O colegiado aplicou o entendimento firmado na Súmula 593 do STJ e no Tema Repetitivo 918 do STJ e destacou que, apesar da manifestação do Ministério Público pela absolvição do réu, isso não impede que a Justiça condene o investigado, pois a medida não viola o sistema acusatório.
O processo chegou ao STJ após a defesa do réu ingressar com pedido de revisão criminal contra a sentença que transitou em julgado e o condenou à pena de 9 anos e 4 meses de prisão, pela prática, em três ocasiões distintas, do crime de estupro de vulnerável. Antes, o Tribunal de Justiça de Minas Gerais (TJMG) já havia rejeitado o recurso.
A defesa alegou que a aparência física da vítima e a suposta experiência sexual dela levariam a crer que o réu acreditava que ela tivesse, no mínimo, 16 anos de idade.
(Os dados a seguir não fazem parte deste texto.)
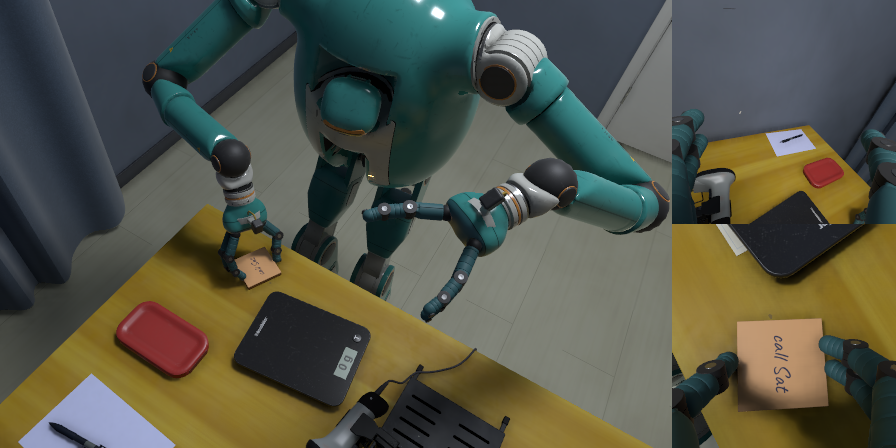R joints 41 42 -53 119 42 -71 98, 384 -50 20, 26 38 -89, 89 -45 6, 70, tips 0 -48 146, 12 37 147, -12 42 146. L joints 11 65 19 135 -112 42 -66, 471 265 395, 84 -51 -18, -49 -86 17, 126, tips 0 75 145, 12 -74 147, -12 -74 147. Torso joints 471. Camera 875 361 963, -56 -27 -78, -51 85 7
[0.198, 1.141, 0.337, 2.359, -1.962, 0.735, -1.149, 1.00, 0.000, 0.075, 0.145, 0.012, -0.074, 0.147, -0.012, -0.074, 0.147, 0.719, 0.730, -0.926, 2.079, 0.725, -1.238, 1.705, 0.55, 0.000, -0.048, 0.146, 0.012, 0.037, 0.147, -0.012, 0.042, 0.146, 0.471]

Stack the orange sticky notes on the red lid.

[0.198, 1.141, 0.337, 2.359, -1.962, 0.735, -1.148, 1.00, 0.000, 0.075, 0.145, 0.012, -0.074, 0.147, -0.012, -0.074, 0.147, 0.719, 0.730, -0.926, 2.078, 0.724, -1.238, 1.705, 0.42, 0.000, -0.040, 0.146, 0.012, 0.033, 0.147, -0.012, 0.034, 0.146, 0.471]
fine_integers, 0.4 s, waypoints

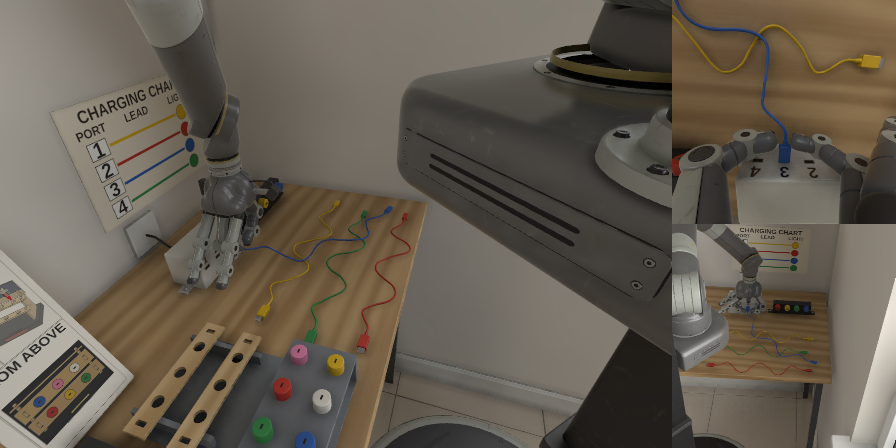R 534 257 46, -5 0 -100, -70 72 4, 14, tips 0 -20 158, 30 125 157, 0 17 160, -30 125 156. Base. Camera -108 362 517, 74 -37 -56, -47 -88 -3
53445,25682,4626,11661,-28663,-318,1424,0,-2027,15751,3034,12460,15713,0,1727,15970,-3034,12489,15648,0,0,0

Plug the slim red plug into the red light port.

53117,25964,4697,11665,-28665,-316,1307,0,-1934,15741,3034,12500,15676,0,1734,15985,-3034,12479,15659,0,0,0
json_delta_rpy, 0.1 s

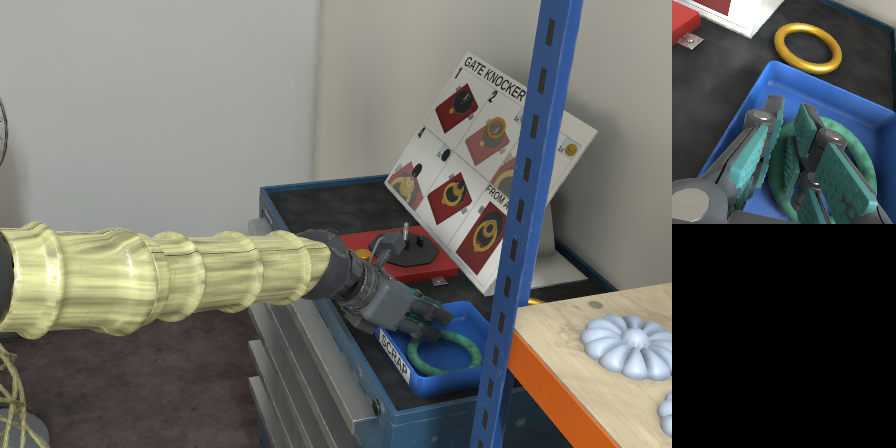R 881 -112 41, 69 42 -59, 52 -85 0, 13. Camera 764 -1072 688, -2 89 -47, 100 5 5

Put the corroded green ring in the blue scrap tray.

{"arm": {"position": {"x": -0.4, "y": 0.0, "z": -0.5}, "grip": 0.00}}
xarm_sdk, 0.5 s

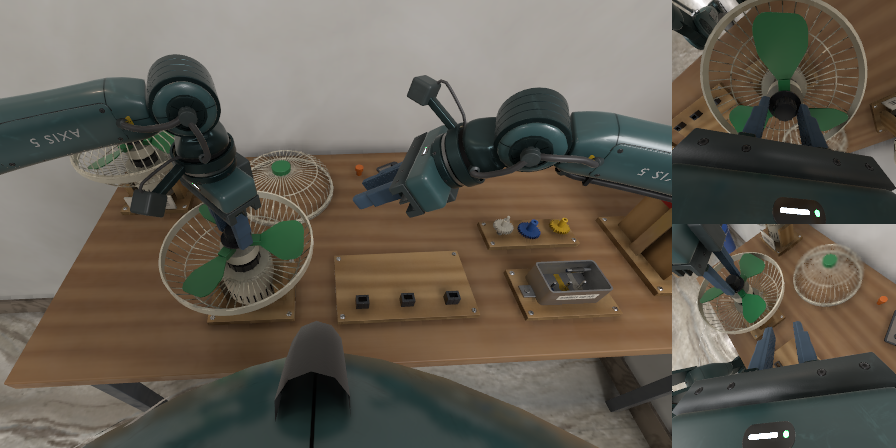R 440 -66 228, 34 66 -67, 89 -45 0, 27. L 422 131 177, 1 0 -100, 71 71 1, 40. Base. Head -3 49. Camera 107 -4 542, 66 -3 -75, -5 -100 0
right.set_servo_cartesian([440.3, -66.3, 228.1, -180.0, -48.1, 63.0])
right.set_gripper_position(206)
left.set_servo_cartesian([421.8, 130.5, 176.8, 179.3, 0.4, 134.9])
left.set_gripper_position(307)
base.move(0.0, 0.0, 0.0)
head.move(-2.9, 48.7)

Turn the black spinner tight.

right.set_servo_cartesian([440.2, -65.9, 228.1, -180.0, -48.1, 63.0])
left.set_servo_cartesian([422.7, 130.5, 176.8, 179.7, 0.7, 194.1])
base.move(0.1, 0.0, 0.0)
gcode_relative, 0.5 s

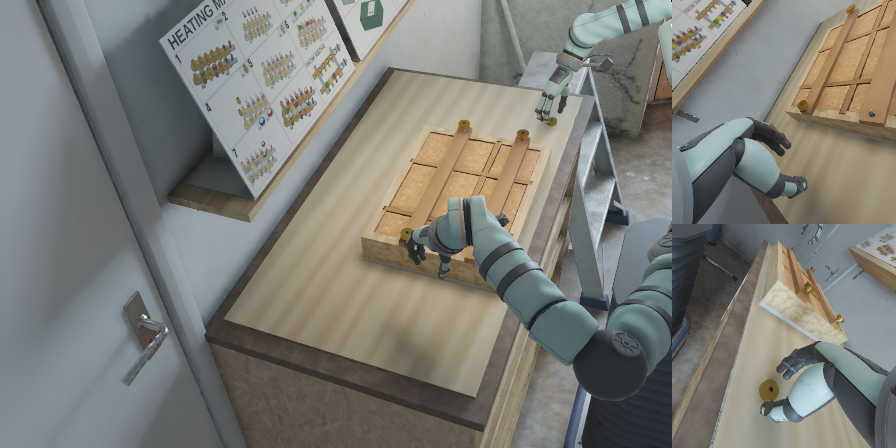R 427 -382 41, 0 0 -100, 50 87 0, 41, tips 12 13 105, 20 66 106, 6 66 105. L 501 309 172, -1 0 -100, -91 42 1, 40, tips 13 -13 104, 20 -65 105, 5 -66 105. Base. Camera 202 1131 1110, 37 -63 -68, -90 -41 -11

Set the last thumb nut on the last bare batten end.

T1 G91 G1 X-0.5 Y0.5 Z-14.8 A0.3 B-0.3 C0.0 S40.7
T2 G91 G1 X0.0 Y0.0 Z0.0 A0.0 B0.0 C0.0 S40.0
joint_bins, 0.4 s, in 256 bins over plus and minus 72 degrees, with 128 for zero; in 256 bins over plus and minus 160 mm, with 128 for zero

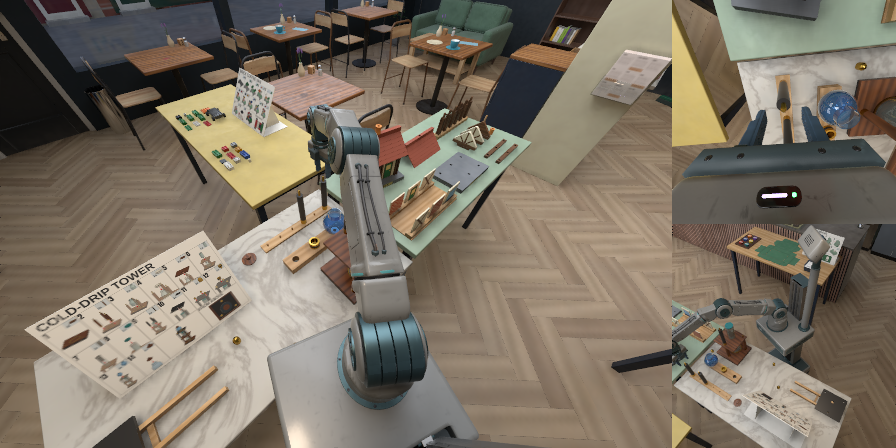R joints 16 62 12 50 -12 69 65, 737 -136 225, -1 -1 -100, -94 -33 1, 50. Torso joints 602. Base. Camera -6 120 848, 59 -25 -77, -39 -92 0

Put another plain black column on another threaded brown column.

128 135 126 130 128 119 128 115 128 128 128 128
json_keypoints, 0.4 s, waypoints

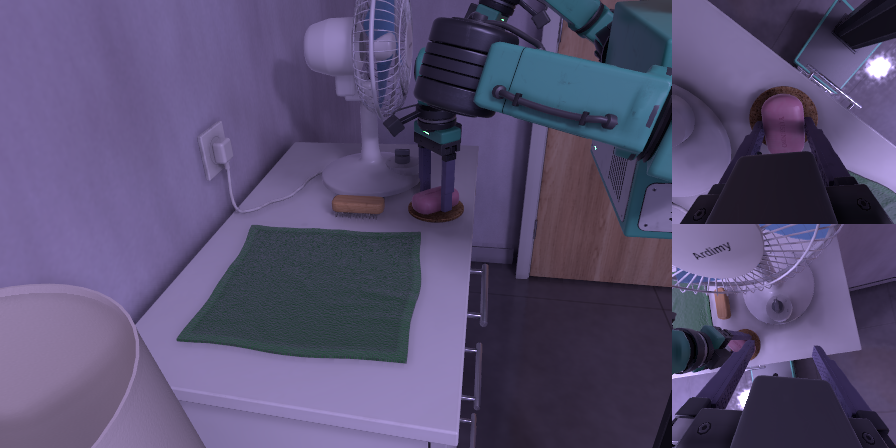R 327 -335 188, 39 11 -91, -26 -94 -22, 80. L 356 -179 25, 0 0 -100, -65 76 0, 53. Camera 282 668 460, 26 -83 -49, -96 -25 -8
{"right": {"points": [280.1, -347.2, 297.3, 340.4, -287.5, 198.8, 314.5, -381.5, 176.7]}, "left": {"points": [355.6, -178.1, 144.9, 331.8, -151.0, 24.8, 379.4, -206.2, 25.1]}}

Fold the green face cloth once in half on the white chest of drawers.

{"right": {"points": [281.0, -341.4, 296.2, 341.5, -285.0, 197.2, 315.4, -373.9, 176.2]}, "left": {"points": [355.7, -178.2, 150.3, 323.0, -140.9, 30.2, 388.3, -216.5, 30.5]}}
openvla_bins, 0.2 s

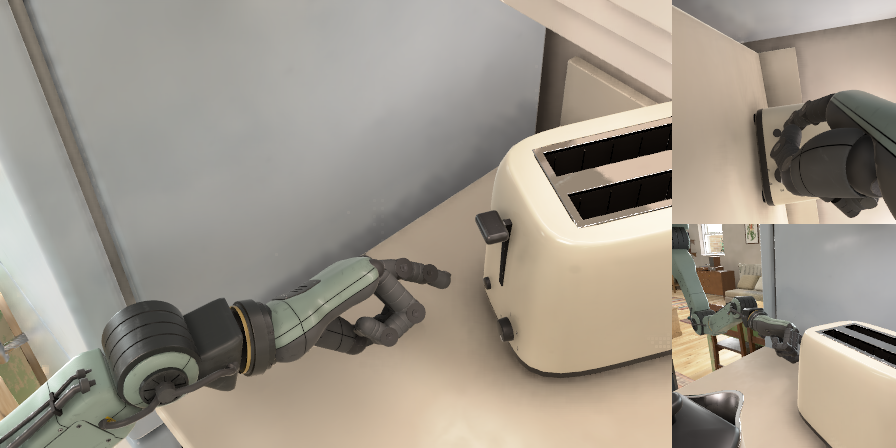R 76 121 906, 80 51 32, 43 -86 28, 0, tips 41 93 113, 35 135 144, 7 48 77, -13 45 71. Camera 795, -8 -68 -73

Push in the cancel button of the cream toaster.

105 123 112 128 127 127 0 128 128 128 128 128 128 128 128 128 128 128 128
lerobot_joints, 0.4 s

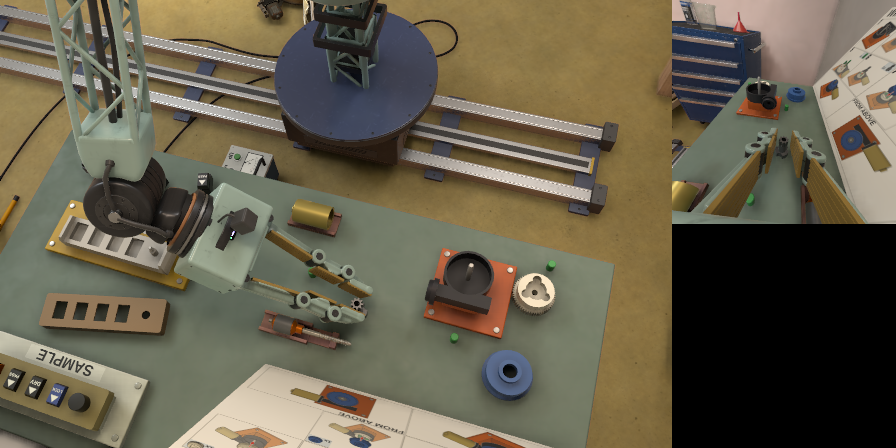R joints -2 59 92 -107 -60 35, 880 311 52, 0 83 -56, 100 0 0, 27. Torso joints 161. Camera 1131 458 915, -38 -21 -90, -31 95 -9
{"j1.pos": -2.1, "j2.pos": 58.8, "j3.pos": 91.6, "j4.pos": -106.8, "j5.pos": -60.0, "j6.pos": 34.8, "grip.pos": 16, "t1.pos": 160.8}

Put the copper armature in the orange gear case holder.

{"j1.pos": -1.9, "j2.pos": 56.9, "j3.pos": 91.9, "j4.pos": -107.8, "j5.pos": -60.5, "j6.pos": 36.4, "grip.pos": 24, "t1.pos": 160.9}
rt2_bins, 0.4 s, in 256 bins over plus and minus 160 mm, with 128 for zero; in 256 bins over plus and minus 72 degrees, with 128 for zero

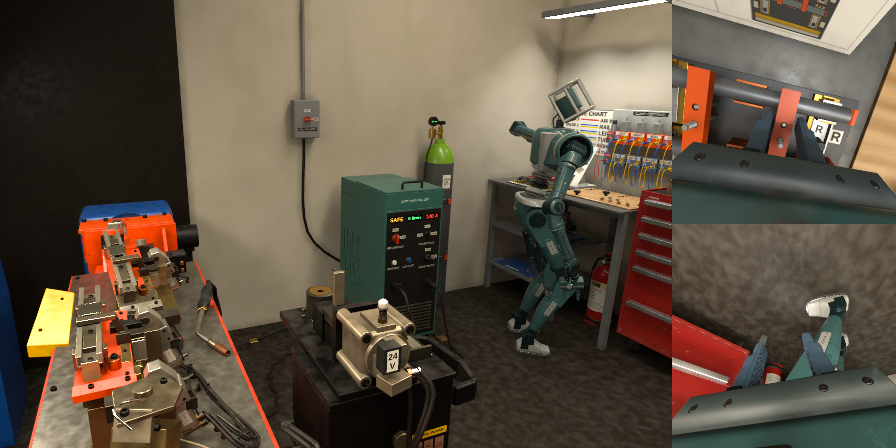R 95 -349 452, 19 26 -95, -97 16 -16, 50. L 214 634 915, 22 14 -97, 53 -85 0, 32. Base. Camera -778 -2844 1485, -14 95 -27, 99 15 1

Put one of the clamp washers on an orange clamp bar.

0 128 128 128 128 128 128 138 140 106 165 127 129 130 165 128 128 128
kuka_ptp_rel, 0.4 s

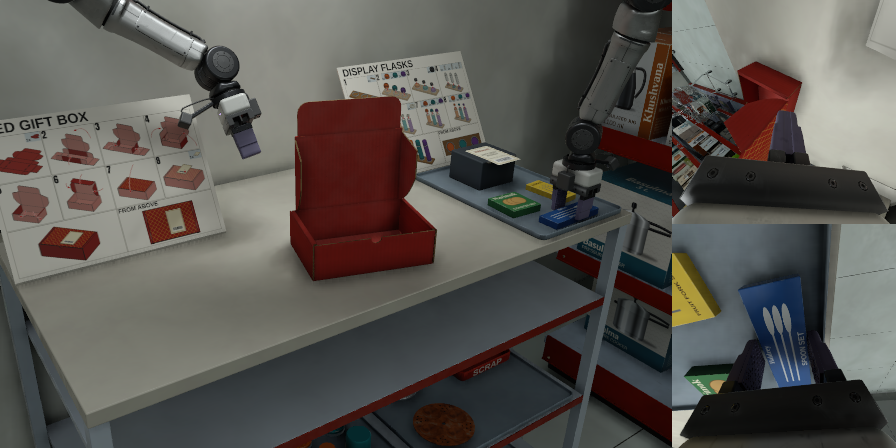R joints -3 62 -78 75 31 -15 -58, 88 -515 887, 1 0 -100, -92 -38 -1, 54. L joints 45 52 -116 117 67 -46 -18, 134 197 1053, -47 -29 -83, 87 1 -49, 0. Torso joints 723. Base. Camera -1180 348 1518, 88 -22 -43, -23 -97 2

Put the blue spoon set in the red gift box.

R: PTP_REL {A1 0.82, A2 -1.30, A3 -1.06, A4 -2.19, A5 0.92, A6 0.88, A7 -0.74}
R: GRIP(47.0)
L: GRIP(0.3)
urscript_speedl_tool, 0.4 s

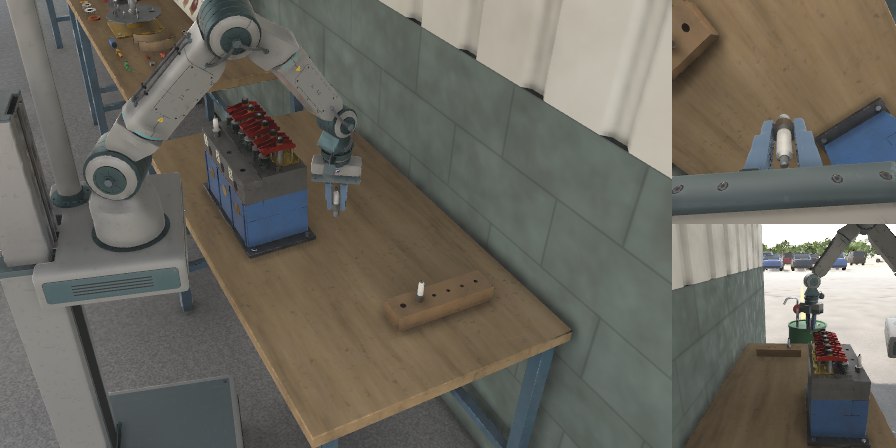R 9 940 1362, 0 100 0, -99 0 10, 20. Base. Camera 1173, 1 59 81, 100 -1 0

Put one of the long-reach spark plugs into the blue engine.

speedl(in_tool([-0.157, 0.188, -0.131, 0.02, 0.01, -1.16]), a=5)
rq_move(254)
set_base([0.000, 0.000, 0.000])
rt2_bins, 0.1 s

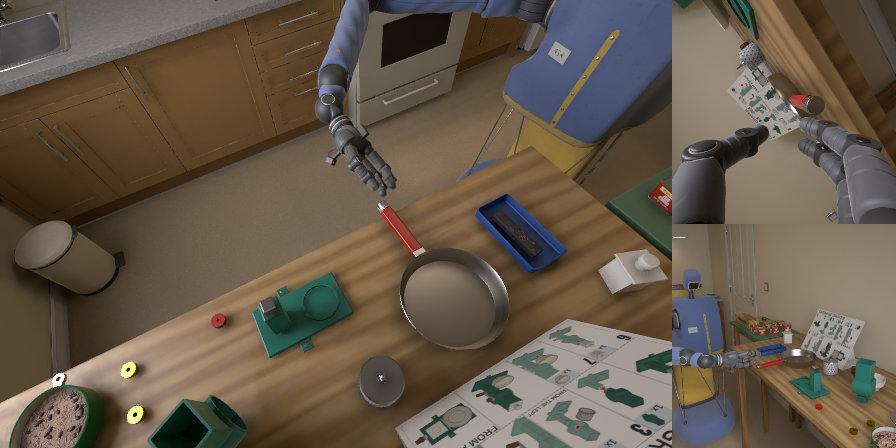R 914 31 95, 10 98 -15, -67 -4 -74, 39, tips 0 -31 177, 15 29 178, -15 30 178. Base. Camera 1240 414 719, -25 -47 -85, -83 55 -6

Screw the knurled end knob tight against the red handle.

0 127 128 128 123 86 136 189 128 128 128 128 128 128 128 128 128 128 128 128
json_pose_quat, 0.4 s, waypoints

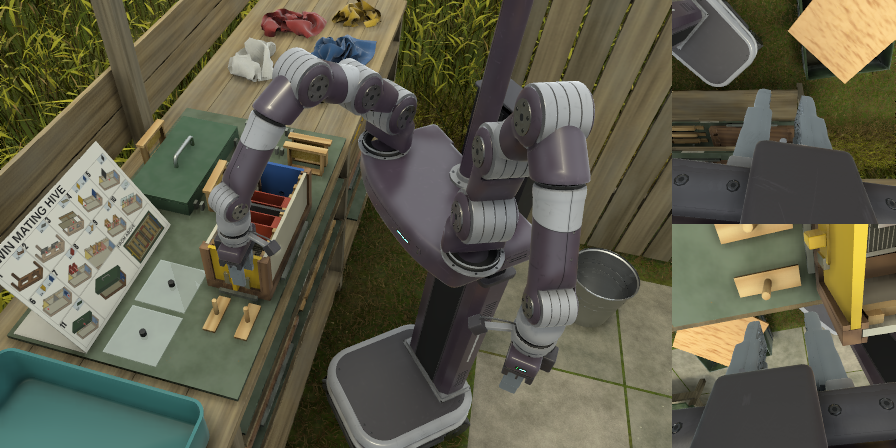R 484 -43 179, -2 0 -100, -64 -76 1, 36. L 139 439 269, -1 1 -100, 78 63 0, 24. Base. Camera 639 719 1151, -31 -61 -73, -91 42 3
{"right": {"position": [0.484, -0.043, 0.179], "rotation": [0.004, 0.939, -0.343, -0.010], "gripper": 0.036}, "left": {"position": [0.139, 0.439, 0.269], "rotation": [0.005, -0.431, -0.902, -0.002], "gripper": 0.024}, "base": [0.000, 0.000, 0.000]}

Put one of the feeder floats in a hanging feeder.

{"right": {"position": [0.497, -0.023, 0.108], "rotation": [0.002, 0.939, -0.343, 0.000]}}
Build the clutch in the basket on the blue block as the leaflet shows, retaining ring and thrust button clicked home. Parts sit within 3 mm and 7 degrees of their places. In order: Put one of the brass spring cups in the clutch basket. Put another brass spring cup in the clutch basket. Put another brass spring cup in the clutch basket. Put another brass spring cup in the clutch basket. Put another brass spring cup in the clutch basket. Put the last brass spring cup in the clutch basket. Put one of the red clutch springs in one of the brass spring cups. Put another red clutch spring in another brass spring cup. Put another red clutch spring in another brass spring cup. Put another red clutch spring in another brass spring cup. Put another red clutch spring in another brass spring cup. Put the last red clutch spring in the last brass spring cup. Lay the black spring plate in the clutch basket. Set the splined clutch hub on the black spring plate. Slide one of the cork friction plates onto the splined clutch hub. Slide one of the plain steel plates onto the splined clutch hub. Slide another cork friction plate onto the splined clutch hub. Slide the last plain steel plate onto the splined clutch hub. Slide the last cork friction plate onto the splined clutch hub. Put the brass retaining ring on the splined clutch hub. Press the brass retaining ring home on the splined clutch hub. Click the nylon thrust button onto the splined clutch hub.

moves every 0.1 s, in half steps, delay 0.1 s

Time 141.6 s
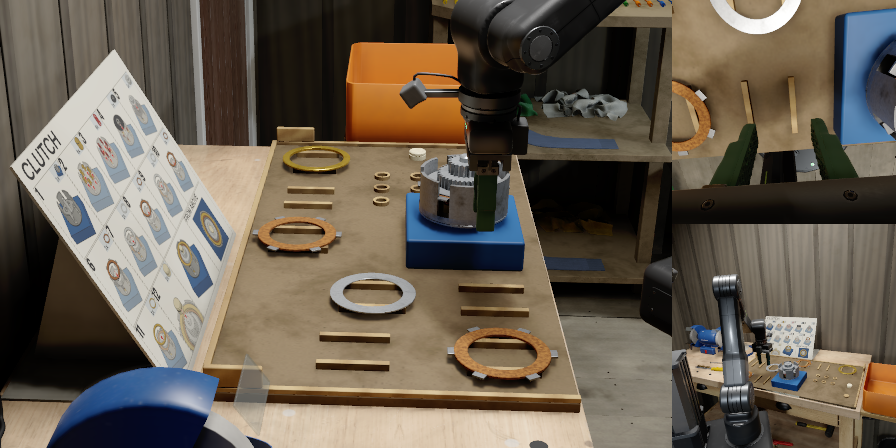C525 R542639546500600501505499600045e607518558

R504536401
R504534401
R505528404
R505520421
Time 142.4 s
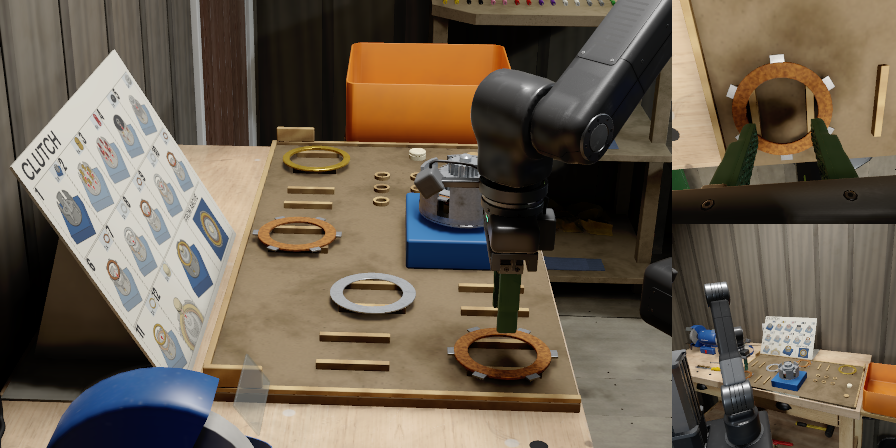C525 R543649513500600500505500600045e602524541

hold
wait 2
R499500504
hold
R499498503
Também sustentou que o relacionamento teria ocorrido com o consentimento da mãe da adolescente.
O relator do caso, Sebastião Reis Júnior, considerou que a verificação da tese de que o réu teria incorrido em erro de tipo — ou seja, ignorado a real idade da vítima — demandaria dilação probatória, o que é inadmissível no rito especial do habeas corpus.
De todo modo, o ministro apontou que o TJMG, em exame soberano das provas, já havia firmado a convicção de que o acusado tinha plena consciência da menoridade da vítima.
Sebastião Reis Júnior ainda ressaltou que, conforme a jurisprudência do STJ, o eventual consentimento da vítima, sua anterior experiência sexual ou a existência de relacionamento afetivo não afastam a configuração do crime de estupro de vulnerável.
“O artigo 385 do Código de Processo Penal está em consonância com o sistema acusatório adotado no Brasil e não foi tacitamente derrogado pelo advento da Lei 13.964/2019, que introduziu o artigo 3º-A no CPP”, explicou o relator ao negar o pedido do Ministério Público pela absolvição do réu.